Oliver went on, "You're replacing someone who was taken ill. You're to go back to Division. Report to Colonel Barker. He has your orders, and details on the mission. You'll be gone for about a week or so, so pack and get going."
"Anything else you can tell me, Nathan?" Walter knew there was more. They'd grown up together, even double-dated back in college, but after that, earning a living sent the two friends to different parts of the country. They kept in touch, but hadn't seen each other in years, yet here they were. The winds of war had blown them together in France.
"No. Nothing I'm at liberty to say. They wanted somebody that can speak the lingo. Someone that can get along with just about anyone. And you're the best man I know."
"Why, thanks, I think." Smith tucked the paper into a pocket and started to hand back the map.
"Keep the map. Pick up a vehicle. All the paperwork you need will be waiting for you at the motor pool." The major thought for a moment. "You have anything else going on?"
"Somebody just dumped a bunch of requisitions on my desk. Which is not what I do. You'll need to re-route them. Or I can hand them all to Adams. He seems like he doesn't have a lot to do." Adams was lazy, in Smith's opinion.
The major scowled. "Those requisitions were assigned to Adams." He was going to have a little heart-to-heart with that young idiot.
"No, we'll go by your desk. Give everything to me. I'll deal with the lieutenant." Dead wood, Adams was. He gave 90-day wonders a bad name. The man would never be a first lieutenant unless the entire officer corps was wiped out first. Adams spent most of his time figuring out how to weasel out of work. Oliver wished he could send the 2nd looey to a combat unit, but that would be disastrous for anyone under his command.
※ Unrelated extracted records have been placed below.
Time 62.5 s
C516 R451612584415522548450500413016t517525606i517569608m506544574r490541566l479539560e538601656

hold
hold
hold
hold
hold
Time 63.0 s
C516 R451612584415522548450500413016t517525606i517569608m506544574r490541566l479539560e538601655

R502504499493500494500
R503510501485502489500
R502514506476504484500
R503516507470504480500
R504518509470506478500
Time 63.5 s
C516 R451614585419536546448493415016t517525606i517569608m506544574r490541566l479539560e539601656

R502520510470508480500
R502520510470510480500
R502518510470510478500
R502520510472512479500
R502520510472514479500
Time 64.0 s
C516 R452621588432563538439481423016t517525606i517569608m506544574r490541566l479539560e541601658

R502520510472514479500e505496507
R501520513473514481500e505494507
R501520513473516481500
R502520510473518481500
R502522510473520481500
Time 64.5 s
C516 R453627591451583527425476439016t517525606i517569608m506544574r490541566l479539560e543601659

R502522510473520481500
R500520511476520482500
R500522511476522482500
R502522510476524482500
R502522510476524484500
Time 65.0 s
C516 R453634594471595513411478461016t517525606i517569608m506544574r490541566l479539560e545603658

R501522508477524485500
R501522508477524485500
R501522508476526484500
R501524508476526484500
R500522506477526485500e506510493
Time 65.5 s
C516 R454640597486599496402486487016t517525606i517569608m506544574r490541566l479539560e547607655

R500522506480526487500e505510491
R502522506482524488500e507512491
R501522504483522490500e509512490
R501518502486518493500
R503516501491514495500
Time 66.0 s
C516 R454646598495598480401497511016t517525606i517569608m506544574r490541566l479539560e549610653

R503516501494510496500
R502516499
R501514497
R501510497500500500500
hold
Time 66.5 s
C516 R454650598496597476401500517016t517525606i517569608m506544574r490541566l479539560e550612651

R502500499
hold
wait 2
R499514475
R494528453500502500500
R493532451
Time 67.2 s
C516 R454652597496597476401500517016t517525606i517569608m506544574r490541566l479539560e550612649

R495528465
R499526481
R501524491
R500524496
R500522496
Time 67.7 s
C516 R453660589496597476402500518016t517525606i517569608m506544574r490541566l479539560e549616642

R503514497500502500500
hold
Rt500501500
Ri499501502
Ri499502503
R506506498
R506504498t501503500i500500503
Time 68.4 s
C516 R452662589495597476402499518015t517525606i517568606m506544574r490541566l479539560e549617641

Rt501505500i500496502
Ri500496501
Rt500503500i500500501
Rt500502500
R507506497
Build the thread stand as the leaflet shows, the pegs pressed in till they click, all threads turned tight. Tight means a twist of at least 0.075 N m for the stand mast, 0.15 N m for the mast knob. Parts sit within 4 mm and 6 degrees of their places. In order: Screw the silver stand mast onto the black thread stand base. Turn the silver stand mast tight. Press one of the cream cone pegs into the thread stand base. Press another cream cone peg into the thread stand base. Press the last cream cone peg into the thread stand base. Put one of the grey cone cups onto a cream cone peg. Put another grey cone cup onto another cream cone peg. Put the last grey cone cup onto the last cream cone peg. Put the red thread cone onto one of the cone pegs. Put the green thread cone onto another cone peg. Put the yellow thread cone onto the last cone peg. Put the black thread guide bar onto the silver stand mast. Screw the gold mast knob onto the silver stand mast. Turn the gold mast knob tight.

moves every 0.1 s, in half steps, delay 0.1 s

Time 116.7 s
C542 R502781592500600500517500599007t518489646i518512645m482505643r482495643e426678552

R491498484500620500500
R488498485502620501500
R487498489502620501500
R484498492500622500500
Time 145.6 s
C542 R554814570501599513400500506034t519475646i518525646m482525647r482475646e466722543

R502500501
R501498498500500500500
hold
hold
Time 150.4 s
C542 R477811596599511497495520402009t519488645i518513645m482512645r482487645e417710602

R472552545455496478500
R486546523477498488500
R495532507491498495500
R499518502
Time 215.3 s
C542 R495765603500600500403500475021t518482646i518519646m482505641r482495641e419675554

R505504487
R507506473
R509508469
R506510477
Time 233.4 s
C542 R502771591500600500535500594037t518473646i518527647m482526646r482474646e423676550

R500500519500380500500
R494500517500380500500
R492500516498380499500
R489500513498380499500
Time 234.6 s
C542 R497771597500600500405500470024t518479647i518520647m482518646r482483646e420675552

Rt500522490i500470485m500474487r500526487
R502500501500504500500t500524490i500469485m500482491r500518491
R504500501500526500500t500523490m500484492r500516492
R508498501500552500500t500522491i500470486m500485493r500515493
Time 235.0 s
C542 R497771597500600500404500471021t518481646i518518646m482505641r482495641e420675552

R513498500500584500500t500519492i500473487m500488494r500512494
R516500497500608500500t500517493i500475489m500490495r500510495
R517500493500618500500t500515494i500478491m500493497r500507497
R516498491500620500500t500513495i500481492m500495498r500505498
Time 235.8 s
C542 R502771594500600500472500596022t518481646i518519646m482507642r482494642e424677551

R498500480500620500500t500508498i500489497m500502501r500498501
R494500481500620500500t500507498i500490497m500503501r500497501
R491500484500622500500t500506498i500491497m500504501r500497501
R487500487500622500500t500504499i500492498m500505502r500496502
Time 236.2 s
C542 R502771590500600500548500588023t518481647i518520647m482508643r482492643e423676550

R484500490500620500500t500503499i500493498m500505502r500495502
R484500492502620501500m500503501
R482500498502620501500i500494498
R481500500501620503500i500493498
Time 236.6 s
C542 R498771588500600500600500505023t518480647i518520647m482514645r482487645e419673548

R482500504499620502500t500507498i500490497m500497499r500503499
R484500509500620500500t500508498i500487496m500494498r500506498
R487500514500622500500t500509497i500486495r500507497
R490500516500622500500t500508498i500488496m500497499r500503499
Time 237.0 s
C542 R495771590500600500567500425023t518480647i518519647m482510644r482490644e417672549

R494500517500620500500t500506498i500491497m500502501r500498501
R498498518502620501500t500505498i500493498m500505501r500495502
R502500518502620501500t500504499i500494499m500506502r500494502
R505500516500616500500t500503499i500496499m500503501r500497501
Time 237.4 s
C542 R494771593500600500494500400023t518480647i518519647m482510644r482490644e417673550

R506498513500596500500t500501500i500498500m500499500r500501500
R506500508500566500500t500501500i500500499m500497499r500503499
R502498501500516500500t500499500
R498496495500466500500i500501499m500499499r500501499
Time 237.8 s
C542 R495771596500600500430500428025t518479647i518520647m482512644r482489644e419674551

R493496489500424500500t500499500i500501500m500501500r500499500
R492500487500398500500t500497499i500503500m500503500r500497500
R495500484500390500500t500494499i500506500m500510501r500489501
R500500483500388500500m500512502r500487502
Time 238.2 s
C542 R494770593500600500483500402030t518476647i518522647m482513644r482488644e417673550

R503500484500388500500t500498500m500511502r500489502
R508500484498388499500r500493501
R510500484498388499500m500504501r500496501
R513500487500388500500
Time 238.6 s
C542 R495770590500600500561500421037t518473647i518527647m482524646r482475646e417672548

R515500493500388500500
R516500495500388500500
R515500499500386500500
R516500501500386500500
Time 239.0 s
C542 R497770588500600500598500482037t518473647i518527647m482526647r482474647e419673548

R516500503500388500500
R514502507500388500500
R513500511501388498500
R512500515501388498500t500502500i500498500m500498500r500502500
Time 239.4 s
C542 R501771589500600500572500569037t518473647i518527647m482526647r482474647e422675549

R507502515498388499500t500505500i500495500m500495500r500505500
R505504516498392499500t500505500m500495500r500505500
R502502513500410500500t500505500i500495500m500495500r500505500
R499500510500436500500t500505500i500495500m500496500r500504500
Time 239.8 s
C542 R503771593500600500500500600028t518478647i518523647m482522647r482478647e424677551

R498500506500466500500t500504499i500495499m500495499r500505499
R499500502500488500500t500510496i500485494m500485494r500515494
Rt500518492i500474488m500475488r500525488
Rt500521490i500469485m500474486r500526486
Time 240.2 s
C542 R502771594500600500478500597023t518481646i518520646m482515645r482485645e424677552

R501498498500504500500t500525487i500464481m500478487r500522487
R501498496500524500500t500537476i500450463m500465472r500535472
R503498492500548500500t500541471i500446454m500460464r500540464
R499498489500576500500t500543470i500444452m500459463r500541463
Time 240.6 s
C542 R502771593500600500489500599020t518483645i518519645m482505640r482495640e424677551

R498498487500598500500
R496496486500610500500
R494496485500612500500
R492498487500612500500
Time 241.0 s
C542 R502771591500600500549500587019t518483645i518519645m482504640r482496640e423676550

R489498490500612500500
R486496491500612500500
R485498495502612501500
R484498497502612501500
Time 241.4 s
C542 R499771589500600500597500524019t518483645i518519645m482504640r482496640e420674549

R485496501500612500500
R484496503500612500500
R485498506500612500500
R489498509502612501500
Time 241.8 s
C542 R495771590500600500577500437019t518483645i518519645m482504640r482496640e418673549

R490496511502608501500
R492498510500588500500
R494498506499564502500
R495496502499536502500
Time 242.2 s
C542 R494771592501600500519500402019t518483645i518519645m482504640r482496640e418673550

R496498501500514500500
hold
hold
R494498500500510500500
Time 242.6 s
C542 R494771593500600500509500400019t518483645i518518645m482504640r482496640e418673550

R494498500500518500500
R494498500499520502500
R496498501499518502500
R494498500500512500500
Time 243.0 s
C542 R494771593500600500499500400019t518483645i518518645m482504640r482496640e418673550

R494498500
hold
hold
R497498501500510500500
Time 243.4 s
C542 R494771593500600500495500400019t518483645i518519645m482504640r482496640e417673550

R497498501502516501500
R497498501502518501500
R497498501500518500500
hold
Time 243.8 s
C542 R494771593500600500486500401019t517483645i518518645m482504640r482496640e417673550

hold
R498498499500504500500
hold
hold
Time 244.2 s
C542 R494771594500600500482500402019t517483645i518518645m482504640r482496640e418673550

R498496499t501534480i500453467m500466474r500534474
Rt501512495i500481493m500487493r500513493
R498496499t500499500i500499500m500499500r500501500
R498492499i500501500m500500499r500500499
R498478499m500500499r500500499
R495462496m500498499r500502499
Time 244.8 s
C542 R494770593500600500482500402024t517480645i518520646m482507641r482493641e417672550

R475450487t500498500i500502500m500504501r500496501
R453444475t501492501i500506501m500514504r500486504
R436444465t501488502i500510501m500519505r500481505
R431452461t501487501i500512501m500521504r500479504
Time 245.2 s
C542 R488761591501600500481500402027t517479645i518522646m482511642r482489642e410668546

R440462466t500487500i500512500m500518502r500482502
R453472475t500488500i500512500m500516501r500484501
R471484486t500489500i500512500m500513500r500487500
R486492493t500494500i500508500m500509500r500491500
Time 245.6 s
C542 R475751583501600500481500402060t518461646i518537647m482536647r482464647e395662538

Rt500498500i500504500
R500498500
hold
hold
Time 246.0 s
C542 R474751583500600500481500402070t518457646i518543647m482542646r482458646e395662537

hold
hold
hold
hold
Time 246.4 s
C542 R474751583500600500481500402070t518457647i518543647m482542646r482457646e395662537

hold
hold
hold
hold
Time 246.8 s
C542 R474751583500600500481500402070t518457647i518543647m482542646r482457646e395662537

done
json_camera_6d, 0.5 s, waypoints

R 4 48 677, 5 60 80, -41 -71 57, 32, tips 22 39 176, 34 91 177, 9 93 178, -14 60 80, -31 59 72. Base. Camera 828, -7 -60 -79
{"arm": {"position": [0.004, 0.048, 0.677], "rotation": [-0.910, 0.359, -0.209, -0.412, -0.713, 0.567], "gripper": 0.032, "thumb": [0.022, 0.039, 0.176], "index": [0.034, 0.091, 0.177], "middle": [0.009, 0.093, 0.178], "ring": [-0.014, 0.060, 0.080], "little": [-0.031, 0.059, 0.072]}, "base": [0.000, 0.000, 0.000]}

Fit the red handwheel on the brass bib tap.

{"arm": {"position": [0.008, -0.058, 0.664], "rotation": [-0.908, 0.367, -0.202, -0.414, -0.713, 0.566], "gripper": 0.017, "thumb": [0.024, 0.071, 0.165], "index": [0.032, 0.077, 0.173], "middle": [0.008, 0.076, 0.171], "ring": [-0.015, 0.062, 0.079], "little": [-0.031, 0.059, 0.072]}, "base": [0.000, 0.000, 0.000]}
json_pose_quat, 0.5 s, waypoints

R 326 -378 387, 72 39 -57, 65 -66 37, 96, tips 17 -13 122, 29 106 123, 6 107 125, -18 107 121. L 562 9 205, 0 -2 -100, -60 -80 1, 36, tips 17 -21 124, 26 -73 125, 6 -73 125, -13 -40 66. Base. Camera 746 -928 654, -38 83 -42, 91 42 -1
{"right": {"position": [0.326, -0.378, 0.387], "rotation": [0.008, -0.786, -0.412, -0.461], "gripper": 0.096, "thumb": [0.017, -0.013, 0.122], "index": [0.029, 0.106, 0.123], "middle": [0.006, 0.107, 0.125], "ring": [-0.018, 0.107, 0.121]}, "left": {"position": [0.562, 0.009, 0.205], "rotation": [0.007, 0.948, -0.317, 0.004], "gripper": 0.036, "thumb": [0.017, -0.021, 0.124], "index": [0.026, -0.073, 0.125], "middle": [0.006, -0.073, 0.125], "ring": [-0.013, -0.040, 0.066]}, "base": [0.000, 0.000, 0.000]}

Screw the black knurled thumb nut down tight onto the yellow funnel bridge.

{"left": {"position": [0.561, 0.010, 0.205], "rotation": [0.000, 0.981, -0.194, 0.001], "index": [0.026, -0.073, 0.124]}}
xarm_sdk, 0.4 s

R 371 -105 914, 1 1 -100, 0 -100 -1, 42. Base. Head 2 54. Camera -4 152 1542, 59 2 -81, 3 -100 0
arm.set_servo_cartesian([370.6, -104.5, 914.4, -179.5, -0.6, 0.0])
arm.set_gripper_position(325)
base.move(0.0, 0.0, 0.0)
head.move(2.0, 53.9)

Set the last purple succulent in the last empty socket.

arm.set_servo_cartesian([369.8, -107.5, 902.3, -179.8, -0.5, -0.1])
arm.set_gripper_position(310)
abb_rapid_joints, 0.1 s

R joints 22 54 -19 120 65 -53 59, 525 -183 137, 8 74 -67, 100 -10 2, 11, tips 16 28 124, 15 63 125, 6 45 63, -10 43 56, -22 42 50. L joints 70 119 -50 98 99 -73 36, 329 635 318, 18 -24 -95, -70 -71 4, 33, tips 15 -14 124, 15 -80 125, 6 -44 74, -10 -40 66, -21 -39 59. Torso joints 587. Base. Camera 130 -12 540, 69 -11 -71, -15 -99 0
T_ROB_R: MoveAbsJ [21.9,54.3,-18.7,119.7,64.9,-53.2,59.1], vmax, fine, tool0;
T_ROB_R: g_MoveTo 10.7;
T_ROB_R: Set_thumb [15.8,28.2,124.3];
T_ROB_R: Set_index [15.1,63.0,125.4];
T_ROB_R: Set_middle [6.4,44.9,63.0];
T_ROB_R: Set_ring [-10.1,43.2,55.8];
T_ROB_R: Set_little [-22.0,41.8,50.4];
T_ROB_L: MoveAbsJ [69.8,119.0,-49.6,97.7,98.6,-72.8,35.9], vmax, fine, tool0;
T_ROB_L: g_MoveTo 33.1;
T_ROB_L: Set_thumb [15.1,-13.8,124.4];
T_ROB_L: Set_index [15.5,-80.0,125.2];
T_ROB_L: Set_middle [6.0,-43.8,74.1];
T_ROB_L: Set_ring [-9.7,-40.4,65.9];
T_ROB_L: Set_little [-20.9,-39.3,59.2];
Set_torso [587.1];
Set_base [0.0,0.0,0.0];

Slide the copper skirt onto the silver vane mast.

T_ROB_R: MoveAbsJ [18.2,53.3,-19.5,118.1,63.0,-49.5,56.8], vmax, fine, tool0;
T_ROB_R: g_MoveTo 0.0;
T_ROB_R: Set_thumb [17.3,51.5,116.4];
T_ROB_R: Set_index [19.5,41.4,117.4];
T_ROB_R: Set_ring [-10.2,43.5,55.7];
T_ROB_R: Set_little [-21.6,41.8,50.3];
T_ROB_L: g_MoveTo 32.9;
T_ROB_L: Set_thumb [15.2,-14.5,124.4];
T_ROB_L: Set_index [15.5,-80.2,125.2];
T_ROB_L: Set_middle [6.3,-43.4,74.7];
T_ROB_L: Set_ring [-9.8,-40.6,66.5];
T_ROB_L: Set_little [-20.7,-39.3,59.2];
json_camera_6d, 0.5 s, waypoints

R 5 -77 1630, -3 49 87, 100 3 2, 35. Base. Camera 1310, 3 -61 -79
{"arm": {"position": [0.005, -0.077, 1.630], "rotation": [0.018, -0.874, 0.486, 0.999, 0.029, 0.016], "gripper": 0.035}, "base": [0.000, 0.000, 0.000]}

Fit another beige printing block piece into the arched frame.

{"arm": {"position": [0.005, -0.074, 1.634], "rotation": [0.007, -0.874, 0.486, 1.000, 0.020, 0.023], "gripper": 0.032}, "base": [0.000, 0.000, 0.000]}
It was time to send the captain on his way, but Oliver couldn't send him off without a small caution. "Colonel Barker, rear echelon staff man, all the way. Reinterprets orders to suit himself."
"What are you saying?" Smith asked.
"Nothing solid, but he has a reputation. He would have been retired long ago, as a captain, but the war came along. Promotion sometimes come easy if you are good with paperwork." "The only time I've ever seen him was at some big staff conference back in England. I wouldn't have even remembered him but he has a line of bluster. Full of himself."
The major stuck out his hand, "All right, Walter. Good luck." The friends shook. "Not sure where all you're going, but come back in one piece." Oliver added, "Watch yourself. Not everyone over here in France loves us. Even those who say they are our friends."
"You know it." Smith smiled. "I'd better get packed. You know how those boys in the rear hate to be kept waiting.
"Oh, Captain," Oliver said, before Smith had taken more than a step away.
"Yes, sir?"
"Don't forget a tie. They take spit and polish a bit more seriously back there."
As Smith stuffed some things in a pack, he wondered what the mission could be. It involved difficult personalities. He understood well what Nathan was implying.
He checked his side arm and put it in his holster. Tucking his garrison cap in his belt, he grabbed his bag and stuck his helmet on his head. Squared away, he headed to the motor pool and off to Division.